Implement Community Detection

[code-shoily]

PR: Community Detection Implementation (v5.0.0)

Summary

This PR introduces a comprehensive community detection suite to Yog, enabling users to identify and analyze densely connected groups of nodes in graphs. The implementation includes 8 community detection algorithms, metrics module for evaluation, and random walk primitives.

What's New

Core Module (yog/community.gleam)

Core types and utilities for community detection:

• Communities - Maps nodes to community IDs with community count
• Dendrogram - Hierarchical community structure with merge history
• CommunityId - Type alias for community identifiers
• Utility functions: communities_to_dict/1, largest_community/1, community_sizes/1, merge_communities/3

Community Detection Algorithms

Algorithm	Module	Best For	Complexity
Louvain Method	yog/community/louvain	Large graphs, speed/quality balance	O(E log V)
Leiden Method	yog/community/leiden	Quality guarantee, well-connected communities	O(E log V)
Label Propagation	yog/community/label_propagation	Very large graphs, speed	O(E × iters)
Girvan-Newman	yog/community/girvan_newman	Hierarchical structure, small graphs	O(E² × V)
Walktrap	yog/community/walktrap	Random walk-based communities	O(V² log V)
Infomap	yog/community/infomap	Flow-based, information-theoretic	O(E × iters)
Clique Percolation	yog/community/clique_percolation	Overlapping communities	O(3^(V/3))
Random Walk	yog/community/random_walk	Primitives for custom algorithms	O(steps × k)

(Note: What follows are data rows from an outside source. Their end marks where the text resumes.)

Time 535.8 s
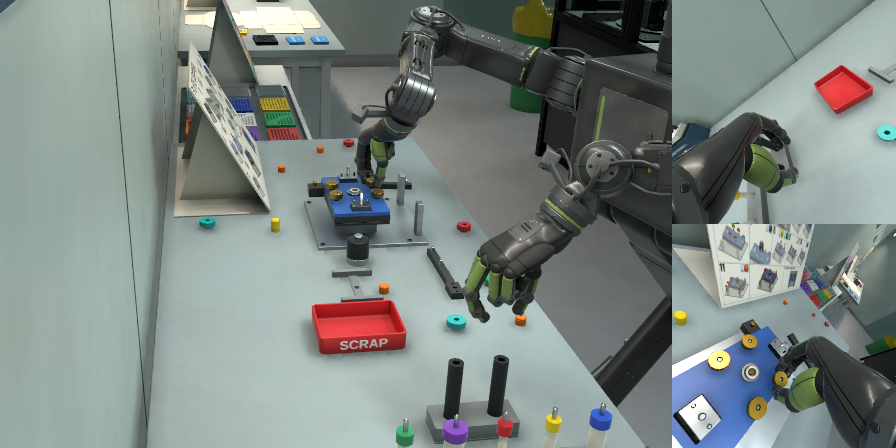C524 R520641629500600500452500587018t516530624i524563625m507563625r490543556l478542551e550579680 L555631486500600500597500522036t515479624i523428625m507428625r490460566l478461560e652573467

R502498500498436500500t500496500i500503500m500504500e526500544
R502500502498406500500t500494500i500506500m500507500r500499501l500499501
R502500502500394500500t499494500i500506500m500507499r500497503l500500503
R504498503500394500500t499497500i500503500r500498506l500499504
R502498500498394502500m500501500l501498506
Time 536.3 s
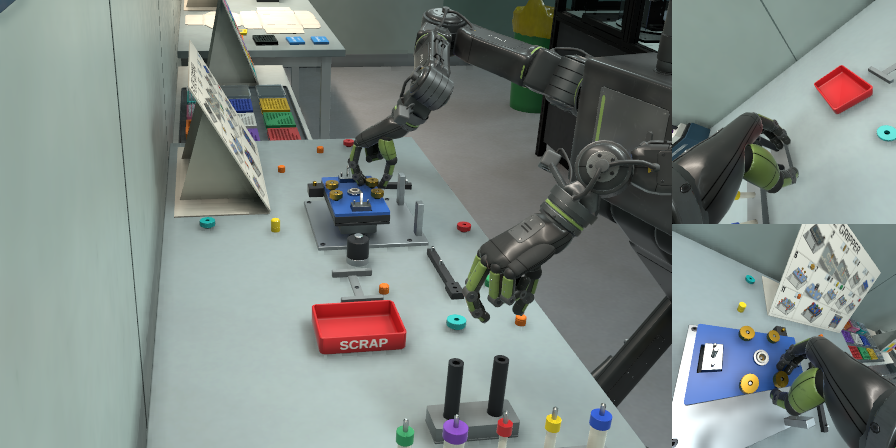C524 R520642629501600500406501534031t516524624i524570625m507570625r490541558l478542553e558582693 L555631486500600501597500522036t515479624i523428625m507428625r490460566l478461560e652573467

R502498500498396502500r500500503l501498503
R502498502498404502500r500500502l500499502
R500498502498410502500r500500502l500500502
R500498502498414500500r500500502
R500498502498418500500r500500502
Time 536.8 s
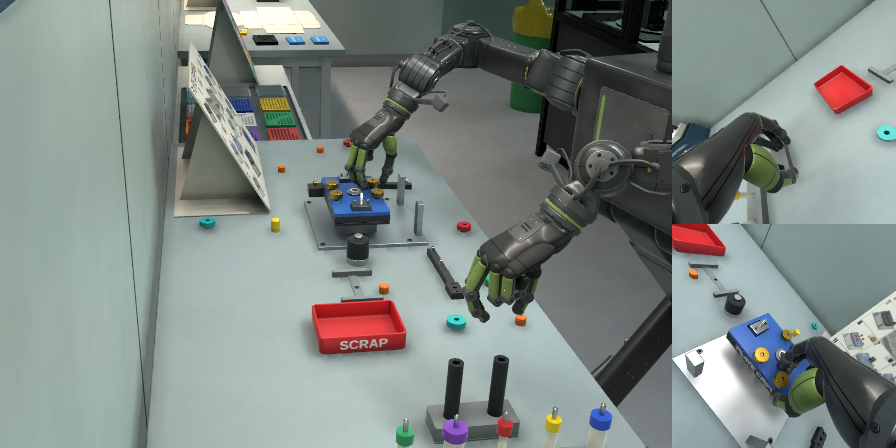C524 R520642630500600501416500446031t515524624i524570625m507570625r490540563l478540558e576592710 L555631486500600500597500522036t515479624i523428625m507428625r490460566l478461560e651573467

Metrics Module (yog/community/metrics.gleam)

Evaluation metrics for community quality:

• modularity/2 - Newman's modularity Q (O(E))
• count_triangles/1 - Global triangle count (O(V × k²))
• triangles_per_node/1 - Local triangle counts
• clustering_coefficient/2 - Local clustering coefficient
• average_clustering_coefficient/1 - Global clustering
• density/1 - Graph density
• community_density/2 - Internal community density
• average_community_density/2 - Average across all communities

Internal Utilities (yog/community/internal.gleam)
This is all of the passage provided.